Une intégration de petits nouveaux savamment dosée

Toute la difficulté est là. Pendant les deux ans à venir, les Bleus vont devoir défendre leur nouveau statut, tout en évoluant pour préparer l’avenir. « Ce n’est pas parce qu’on a gagné ce titre qu’il n’y a pas de marge de progression. Il n’y a pas de chantier, mais une évolution possible », disait DD le mois dernier. L’utilité de faire jouer Mbappé dans l’axe, la place de Dembélé, Lemar ou Thauvin dans la rotation, les latéraux, voilà quelques pistes de réflexions. « Le système, le style, ce sont des sujets dont le coach et les cadres se préoccupent », reconnaît Kanté.

On peut ajouter à cela l’intégration de nouveaux visages, indispensable mais qui doit être savamment dosée. Jérôme Fernandez explique comment ça a marché chez les Experts, avec qui il a remporté deux titres olympiques et cinq mondiaux entre 2001 et 2015 :

Il faut que le groupe soit toujours en mouvement. C’est à l’entraîneur de faire en sorte que les visages changent, mais par petites touches. Il ne faut pas opérer trop de gros changements d’un coup, car c’est aussi prendre le risque de faire rentrer des éléments perturbateurs. C’est ce qu’a très bien su faire Claude Onesta. Il faisait rentrer un ou deux gars pour observer si ça se passait bien. Dès qu’il voyait qu’il y en avait qui essayaient d’en faire à leur tête ou ne respectaient pas trop les codes, il les écartait. »

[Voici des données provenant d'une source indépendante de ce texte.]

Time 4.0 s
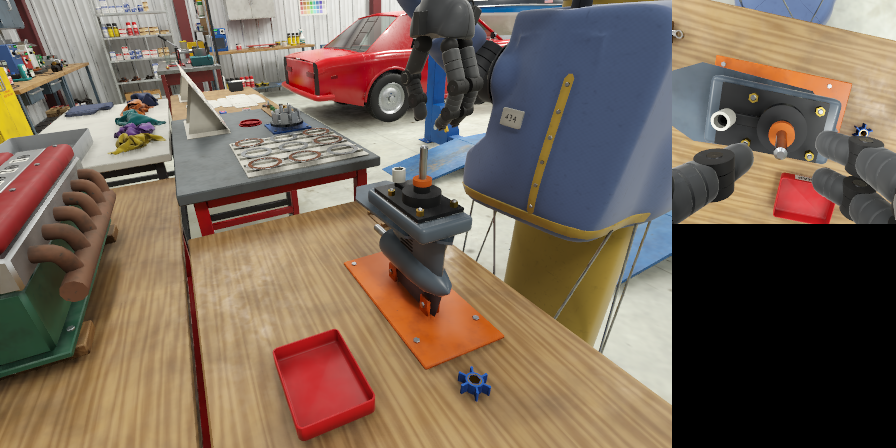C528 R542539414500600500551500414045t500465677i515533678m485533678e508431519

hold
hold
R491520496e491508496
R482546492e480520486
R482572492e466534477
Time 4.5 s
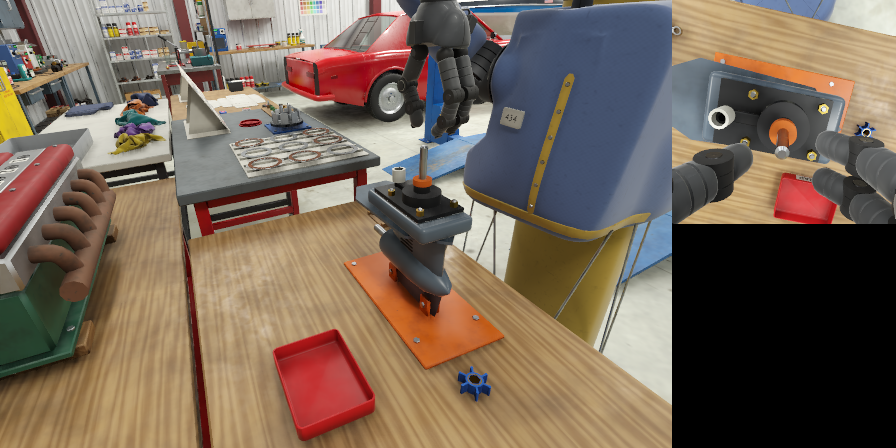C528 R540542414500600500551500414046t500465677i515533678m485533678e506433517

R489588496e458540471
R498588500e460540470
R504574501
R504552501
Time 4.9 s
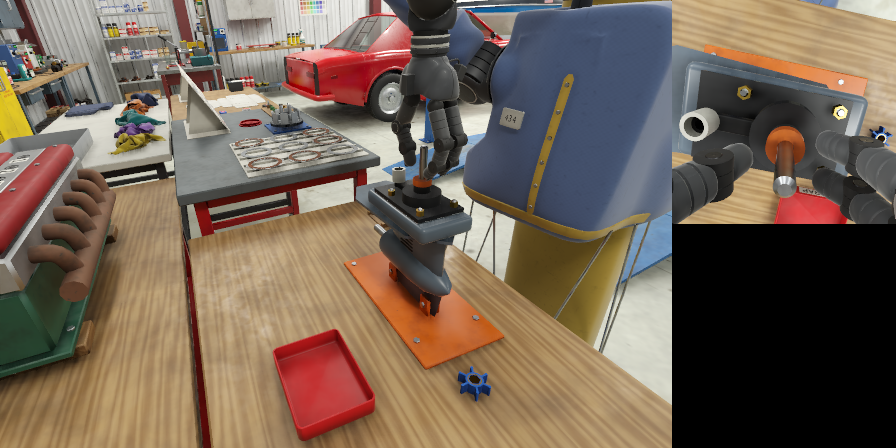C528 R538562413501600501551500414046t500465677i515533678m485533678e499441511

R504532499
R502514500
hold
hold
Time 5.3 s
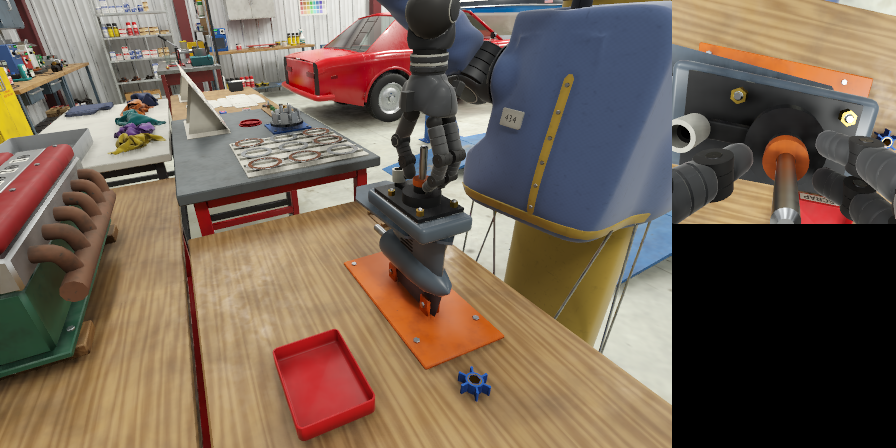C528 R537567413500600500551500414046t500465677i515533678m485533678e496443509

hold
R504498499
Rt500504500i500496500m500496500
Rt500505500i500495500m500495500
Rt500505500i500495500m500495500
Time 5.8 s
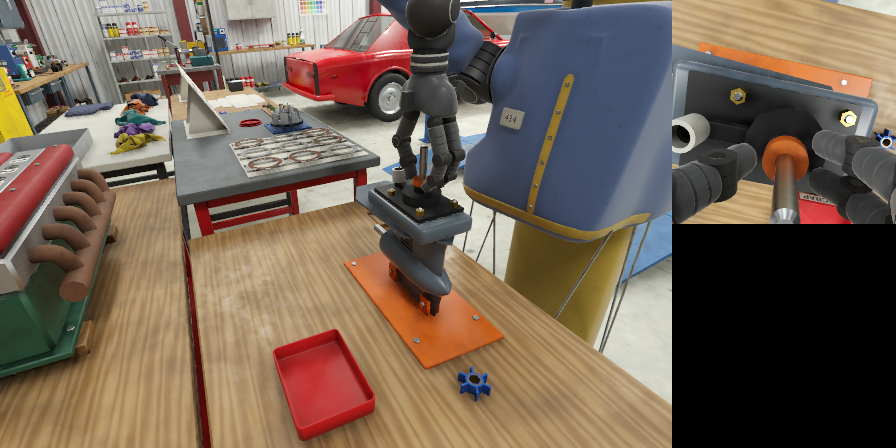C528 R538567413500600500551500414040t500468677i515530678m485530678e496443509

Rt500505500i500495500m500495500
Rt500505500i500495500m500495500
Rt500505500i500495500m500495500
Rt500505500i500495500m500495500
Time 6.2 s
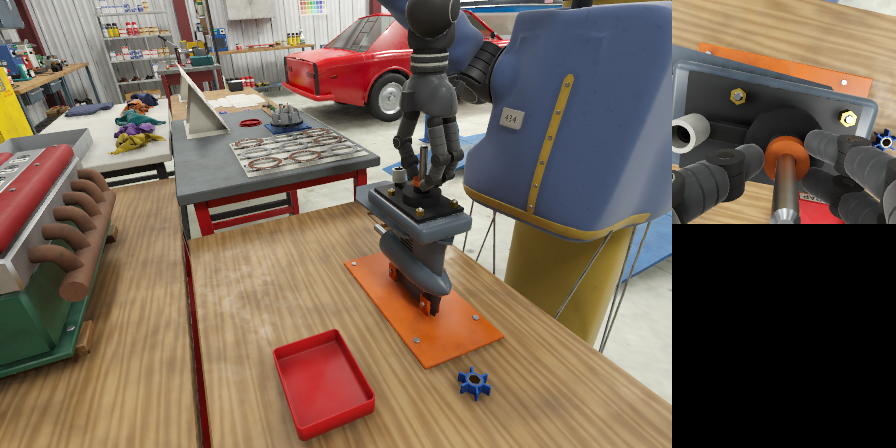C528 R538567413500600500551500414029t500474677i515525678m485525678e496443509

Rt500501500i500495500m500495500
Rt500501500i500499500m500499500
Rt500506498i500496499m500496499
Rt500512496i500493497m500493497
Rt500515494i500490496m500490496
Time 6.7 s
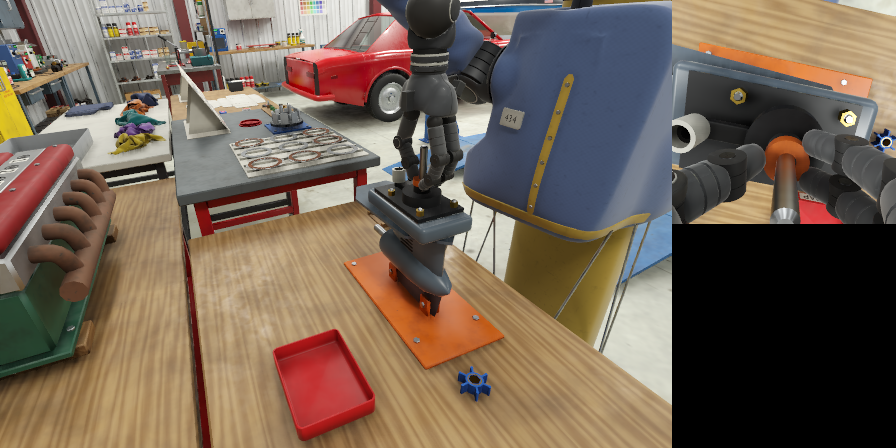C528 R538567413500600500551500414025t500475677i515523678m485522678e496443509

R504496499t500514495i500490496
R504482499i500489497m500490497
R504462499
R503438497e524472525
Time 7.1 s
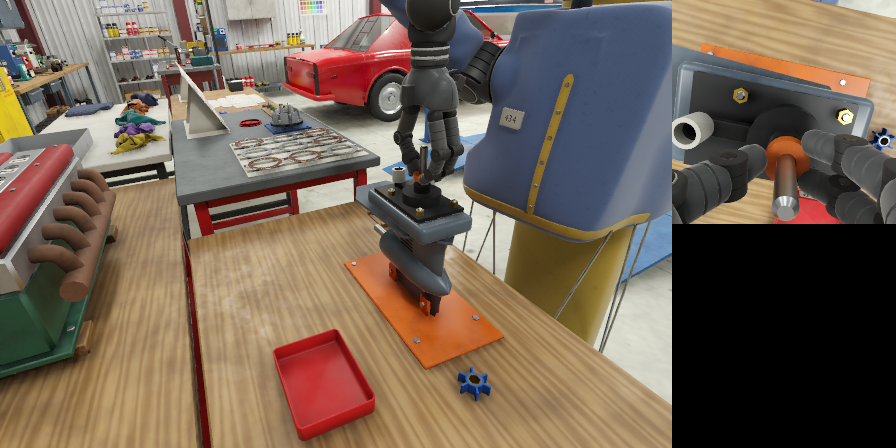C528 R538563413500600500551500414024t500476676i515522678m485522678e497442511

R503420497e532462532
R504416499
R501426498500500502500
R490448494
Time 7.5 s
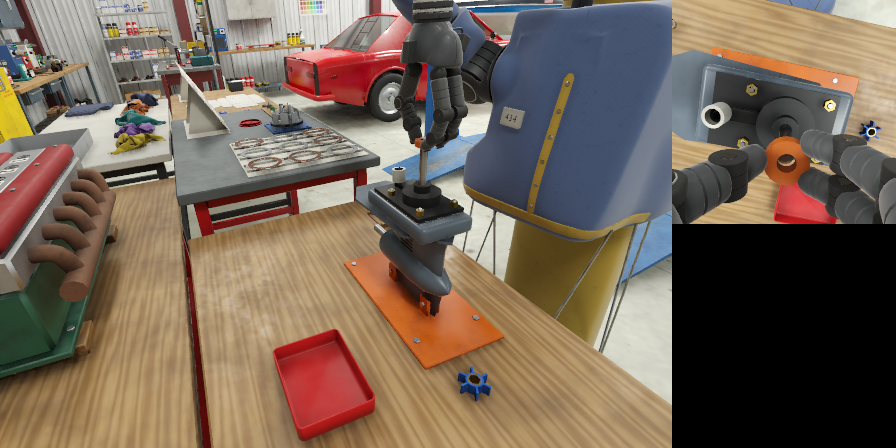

La méthodologie correspond plutôt bien à Deschamps aussi. A charge donc pour ceux qui seront appelés de se fondre dans le moule. « L’équipe de France, ce n’est pas seulement 11 joueurs, c’est 23. Ça a été la clé de la réussite pendant la coupe du monde. Ça le sera si on veut rester au plus haut », prévient le capitaine Hugo Lloris. Quand on voit l’entrée fracassante de Tanguy Ndombélé jeudi à Guingamp, on se dit que les nouveaux sont bien briefés en arrivant au Château.